Stone walls
Abandoned stone walls are the signatures of rural
New England.
In 1939, the mining engineer Oliver Bowles, using
data from an 1872 Department of Agriculture report
on fences, estimated that there were approximately
240,000 miles of stone walls in New England. That’s
longer than the U.S. coastline.
Most stone walls in Lincoln are drystone walls. Drystone
walls are laid up without mortar. Gravity keeps
everything in place. One advantage to dry walls is
that they can be taken apart and reassembled.
EARLY HISTORY
New England did not become stony until the Laurentide
Ice Sheet invaded the region from central Canada
fifteen to thirty thousand years ago.
There is the mistaken impression that stone walls are primarily a colonial phenomenon.

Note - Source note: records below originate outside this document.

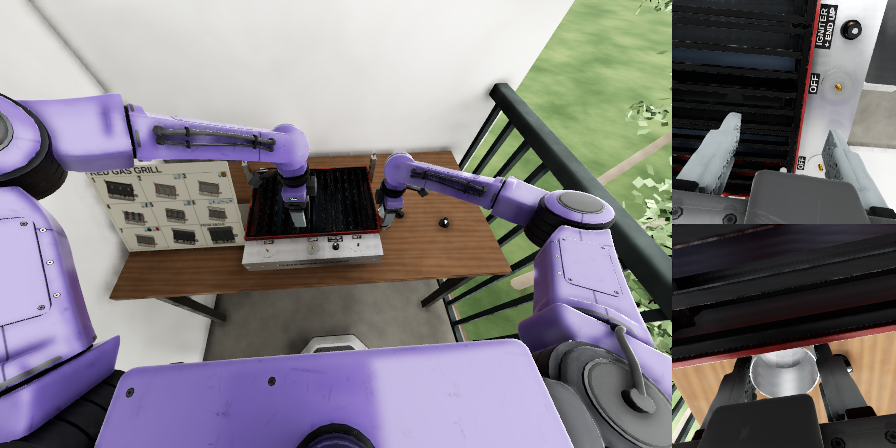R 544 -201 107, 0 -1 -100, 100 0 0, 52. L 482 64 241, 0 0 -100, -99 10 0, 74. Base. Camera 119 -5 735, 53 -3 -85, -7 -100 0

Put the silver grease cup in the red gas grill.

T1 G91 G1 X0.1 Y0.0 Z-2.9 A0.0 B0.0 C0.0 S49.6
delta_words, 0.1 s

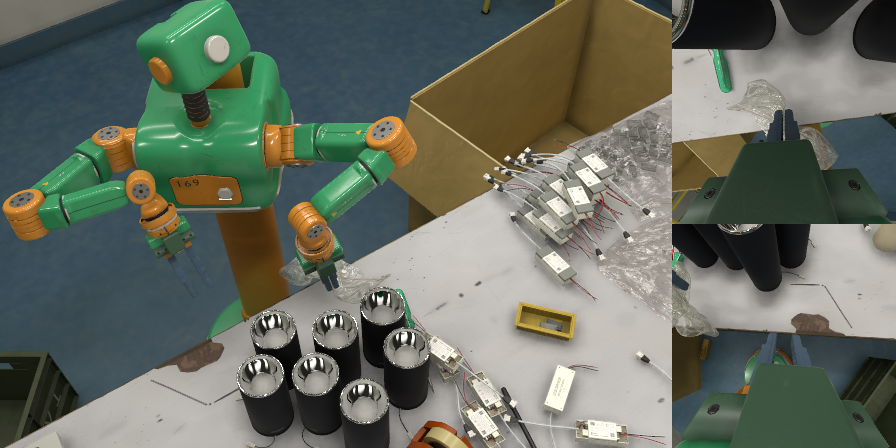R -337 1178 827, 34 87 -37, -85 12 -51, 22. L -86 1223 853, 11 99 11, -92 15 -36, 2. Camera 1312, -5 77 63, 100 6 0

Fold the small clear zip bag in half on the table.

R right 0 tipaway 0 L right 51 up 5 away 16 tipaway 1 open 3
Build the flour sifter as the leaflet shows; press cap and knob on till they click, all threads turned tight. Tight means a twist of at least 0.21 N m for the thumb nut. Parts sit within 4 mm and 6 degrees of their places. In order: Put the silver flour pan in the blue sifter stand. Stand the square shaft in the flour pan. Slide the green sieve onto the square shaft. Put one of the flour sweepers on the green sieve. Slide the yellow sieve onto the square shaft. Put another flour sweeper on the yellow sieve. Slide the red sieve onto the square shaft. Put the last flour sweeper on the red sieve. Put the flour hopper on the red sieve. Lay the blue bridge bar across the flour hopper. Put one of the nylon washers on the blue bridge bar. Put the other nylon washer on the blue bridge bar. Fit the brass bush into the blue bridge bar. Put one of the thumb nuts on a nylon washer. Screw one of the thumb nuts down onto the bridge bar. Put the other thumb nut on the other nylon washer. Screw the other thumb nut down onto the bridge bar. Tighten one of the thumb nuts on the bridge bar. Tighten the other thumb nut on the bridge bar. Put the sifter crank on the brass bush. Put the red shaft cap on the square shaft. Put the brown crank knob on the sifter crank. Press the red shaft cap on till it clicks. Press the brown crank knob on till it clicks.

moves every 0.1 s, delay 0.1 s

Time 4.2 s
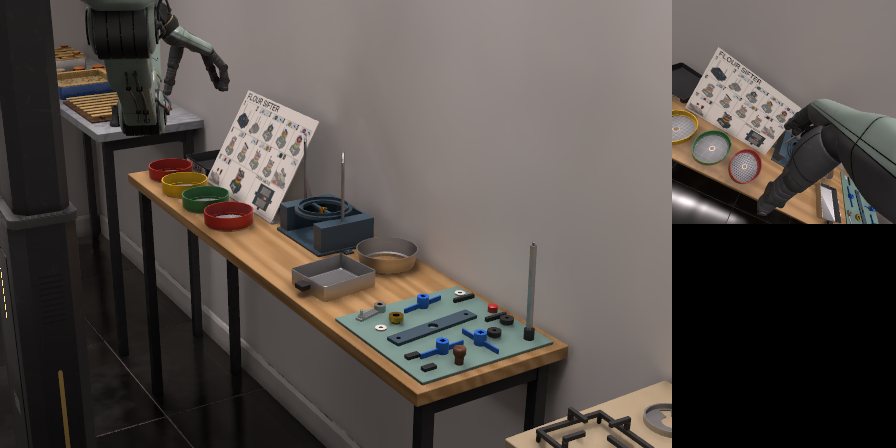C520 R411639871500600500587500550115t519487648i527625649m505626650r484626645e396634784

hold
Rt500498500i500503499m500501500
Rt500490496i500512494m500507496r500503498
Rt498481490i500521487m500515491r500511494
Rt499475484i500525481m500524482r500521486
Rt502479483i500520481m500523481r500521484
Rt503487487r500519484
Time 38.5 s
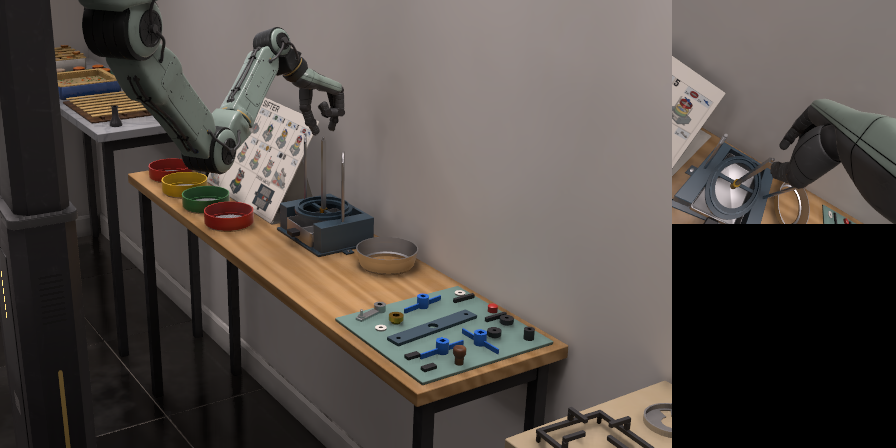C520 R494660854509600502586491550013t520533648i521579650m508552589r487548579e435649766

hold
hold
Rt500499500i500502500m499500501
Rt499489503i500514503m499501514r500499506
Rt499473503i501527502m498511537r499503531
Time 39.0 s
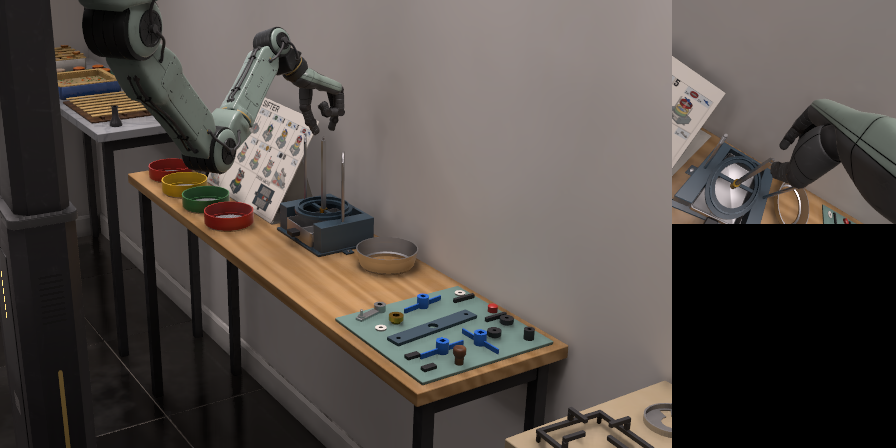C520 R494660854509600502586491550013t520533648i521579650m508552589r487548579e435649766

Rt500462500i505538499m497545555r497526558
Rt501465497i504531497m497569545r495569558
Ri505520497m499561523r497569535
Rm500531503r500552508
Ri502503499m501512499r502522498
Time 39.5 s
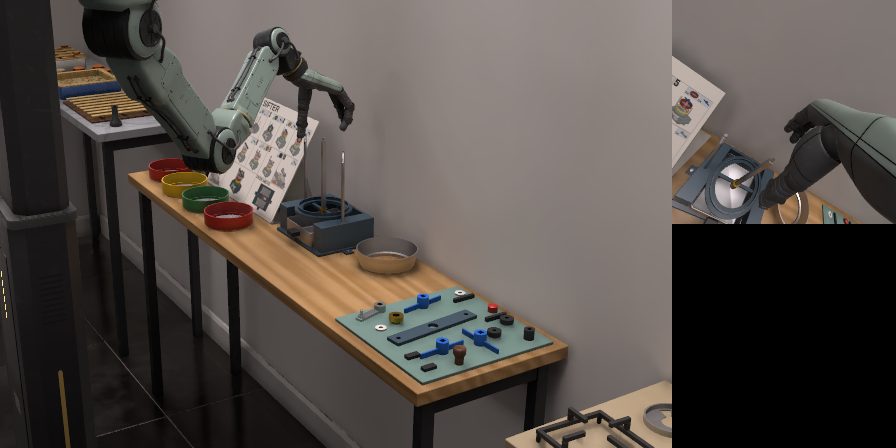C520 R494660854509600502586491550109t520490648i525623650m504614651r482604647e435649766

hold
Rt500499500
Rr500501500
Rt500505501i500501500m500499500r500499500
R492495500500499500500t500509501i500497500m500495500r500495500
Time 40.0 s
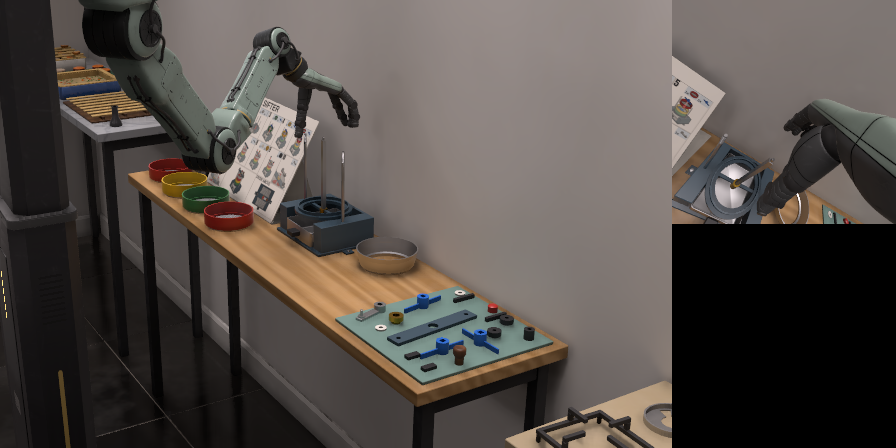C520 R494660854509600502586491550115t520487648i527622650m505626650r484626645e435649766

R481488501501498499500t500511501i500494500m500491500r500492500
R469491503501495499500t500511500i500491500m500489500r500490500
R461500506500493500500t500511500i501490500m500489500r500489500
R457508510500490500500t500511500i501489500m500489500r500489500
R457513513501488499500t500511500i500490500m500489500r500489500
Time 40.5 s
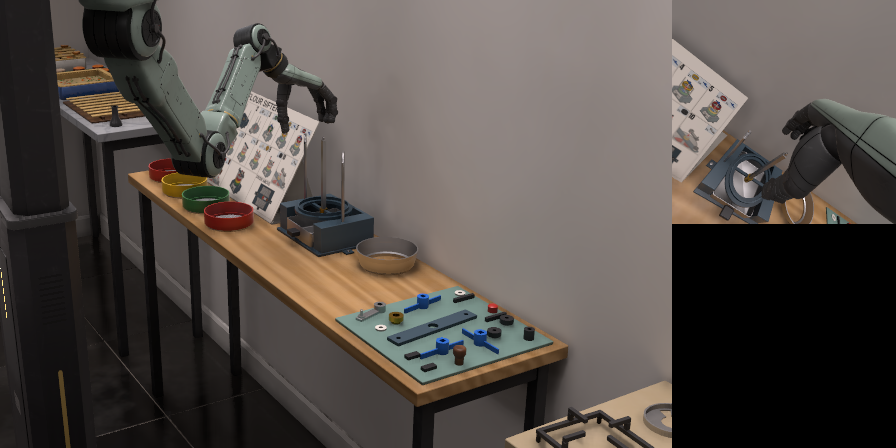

They are not. Although walls were being built from the time of the first settlement to the end of the pioneering stage, most were built in the half century between the end of the American Revolution and the construction of the first railroads.
Settlers felled forests and cleared land of rocks and stone. The first walls were mere dumps along a field’s periphery. Later people built more sophisticated walls.
Stone was not their first choice of fencing material: Widespread use of it began only when other alternatives – stumps and split rails – grew scarce because of overclearing.
Thousands of fence lines became magnets for the stone refuse that would otherwise have ended up in piles. The large boulders were rolled into position; smaller stones were tossed above and between them. As the stone accumulated, primitive “tossed” walls began to rise up out of the weeds, replacing the lower tiers of wooden fences.